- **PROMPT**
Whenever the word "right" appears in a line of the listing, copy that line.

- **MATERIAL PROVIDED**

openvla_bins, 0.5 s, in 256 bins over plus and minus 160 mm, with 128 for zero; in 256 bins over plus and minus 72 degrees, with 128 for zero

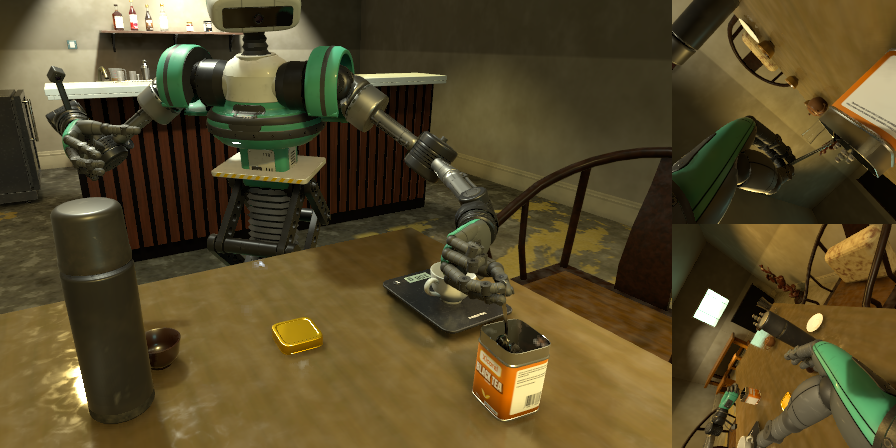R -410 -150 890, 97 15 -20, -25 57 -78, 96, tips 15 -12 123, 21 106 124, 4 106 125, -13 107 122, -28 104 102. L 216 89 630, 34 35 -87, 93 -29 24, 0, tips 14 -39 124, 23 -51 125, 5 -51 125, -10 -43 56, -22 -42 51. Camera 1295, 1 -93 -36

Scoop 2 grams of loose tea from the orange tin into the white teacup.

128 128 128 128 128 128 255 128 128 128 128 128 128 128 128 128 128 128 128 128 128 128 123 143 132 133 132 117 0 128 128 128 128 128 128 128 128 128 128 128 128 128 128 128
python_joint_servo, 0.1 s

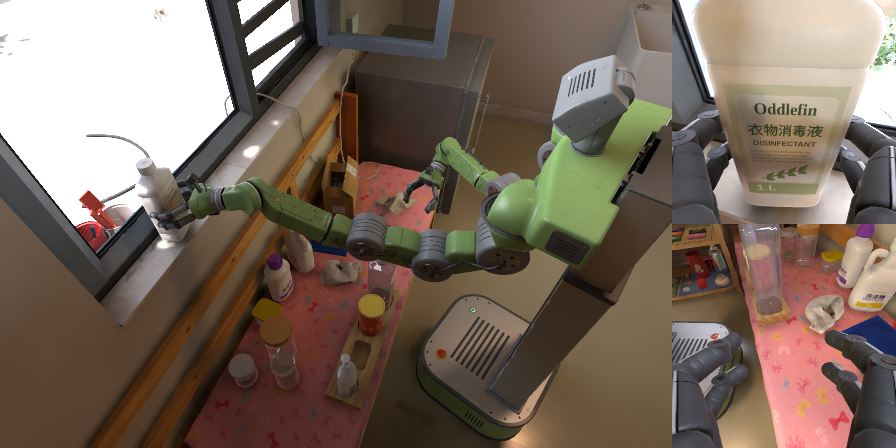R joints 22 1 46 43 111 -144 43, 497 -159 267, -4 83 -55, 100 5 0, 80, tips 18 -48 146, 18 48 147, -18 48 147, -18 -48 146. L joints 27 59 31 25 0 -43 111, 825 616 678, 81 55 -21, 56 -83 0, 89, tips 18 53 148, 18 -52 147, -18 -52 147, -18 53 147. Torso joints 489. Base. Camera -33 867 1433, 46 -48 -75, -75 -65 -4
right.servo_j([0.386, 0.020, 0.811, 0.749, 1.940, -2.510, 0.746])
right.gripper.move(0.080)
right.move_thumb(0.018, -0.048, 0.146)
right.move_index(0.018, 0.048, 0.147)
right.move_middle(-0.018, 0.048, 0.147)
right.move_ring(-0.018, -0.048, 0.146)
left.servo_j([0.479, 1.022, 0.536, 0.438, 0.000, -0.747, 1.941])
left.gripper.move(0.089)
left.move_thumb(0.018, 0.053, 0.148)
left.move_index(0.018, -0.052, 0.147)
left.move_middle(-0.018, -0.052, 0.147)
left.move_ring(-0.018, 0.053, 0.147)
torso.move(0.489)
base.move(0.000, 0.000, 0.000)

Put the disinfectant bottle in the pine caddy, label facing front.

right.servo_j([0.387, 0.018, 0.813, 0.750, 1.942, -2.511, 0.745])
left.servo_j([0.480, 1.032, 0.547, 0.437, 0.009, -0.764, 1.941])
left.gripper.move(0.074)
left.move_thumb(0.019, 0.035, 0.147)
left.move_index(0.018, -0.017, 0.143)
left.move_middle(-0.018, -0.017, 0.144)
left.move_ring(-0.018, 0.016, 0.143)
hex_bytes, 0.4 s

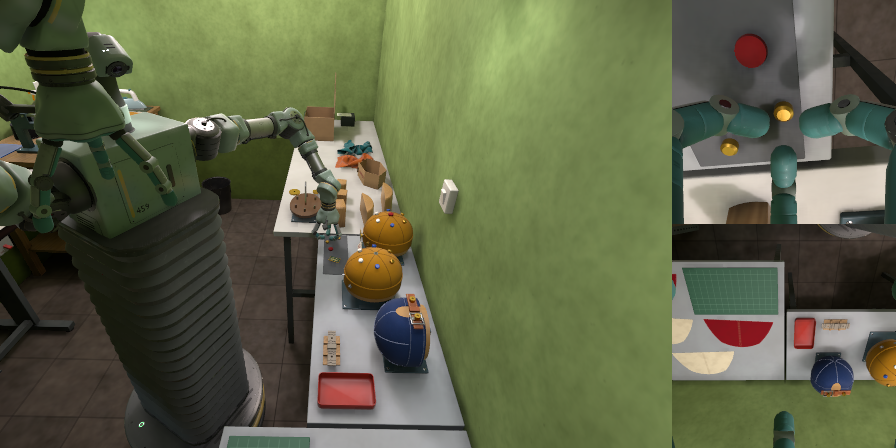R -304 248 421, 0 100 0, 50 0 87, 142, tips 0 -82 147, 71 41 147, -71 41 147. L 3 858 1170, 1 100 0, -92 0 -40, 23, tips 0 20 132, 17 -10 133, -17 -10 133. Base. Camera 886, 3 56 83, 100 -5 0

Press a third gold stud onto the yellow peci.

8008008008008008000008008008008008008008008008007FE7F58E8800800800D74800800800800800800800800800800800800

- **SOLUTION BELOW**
right.servo_j([0.386, 0.020, 0.811, 0.749, 1.940, -2.510, 0.746])
right.gripper.move(0.080)
right.move_thumb(0.018, -0.048, 0.146)
right.move_index(0.018, 0.048, 0.147)
right.move_middle(-0.018, 0.048, 0.147)
right.move_ring(-0.018, -0.048, 0.146)
right.servo_j([0.387, 0.018, 0.813, 0.750, 1.942, -2.511, 0.745])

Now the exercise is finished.